Holtz sought another cost-effective alternative, and believes incorporating the wood into the orchard floor may be the answer. Although initially expensive, adding $400 per acre to the $600-per-acre cost of chipping the old trees, the organic matter and nutrients released by the woodchips over time appear to boost yield to a level that covers a chunk of the cost.

In preliminary research, Holtz found that almond orchards where old wood was incorporated into the soil were averaging about 1,800 pounds of meat nuts per acre, while the orchard where old trees had been burned averaged 1,600 meat nuts per acre.

“Almonds sell for about $2 to $3 per pound. To have a 200-pound average yield increase per acre, you've made up the cost of incorporating the wood in just one year,” Holtz said. “It would be even more affordable if farmers can sell carbon credits for the biomass that they sequester in the ground.”

Note the size of chipped almond trees compared to the boots on the ground.

Holtz recently demonstrated two approaches for incorporating almond trees into the soil. The first, which was also used in the study eight years ago at the UC Kearney Agricultural Research and Extension Center in Parlier, is a 50-ton rock crusher called the Iron Wolf.
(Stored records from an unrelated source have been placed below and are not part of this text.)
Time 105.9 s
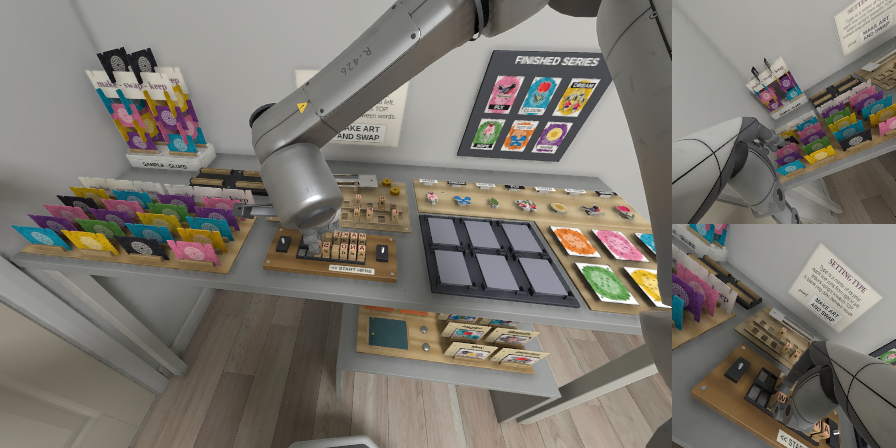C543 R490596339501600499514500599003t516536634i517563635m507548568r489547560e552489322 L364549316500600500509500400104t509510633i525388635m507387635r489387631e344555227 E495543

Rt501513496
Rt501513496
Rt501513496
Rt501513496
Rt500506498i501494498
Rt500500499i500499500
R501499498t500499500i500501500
It lumbers down the tree row, grinding up whole trees in place, then reverses over the mangled wood to incorporate it into the ground.

“We thought this one-machine process was the answer,” Holtz said.

G & F Ag Services in Ripon, which has made a business of chipping and hauling almond wood to a co-generation plant, conceived another plan. It modified a manure spreader to spray ground-up wood chips across the orchard floor. Holtz worked with Manteca farmer Louie Tallerico to give the new process a spin.

“This required five different machines working together compared to one Iron Wolf. In this process, the trees have to be excavated by an excavator, then hauled to the wood chipper with a front-end loader. The trees have to be fed into the wood chipper, then the wood chips have to be spread on the orchard floor,” Holtz said. “Another machine, a disk or roto tiller, incorporates the chips into the soil.

The five machines combined are a tremendous time saver.

“The Iron Wolf could do about two acres per day,” Holtz said. “This process can do 15 or 20 acres per day.”

Farmers and industry professionals gather at a UC Cooperative Extension field day at the Tellarico Farm in Manteca, Calif.

Tallerico opened his farm for a field day in October to demonstrate parts of the process to other farmers and industry representatives. Participants stood on layer of fresh-cut wood chip mulch where a full-grown almond orchard stood just weeks before. The spreader demonstrated the ease with which the wood chips are dispersed evenly across the orchard floor, and a tiller mixed the wood chips into the soil.

The Tellarico orchard will now be the site of research – funded by the California Almond Board – to be conducted by Holtz and a team of scientists interested in documenting the growth and development of the new almond orchard among the remnants of its predecessor.

“In the previous study, three years after incorporating the old trees into the soil we started to see the nutrient benefit,” Holtz said. “This was done at Kearney, where we incorporated a peach orchard that had about 30 tons of organic matter per acre. Almond trees are larger, so here we have 86 tons of organic matter being returned to the soil.”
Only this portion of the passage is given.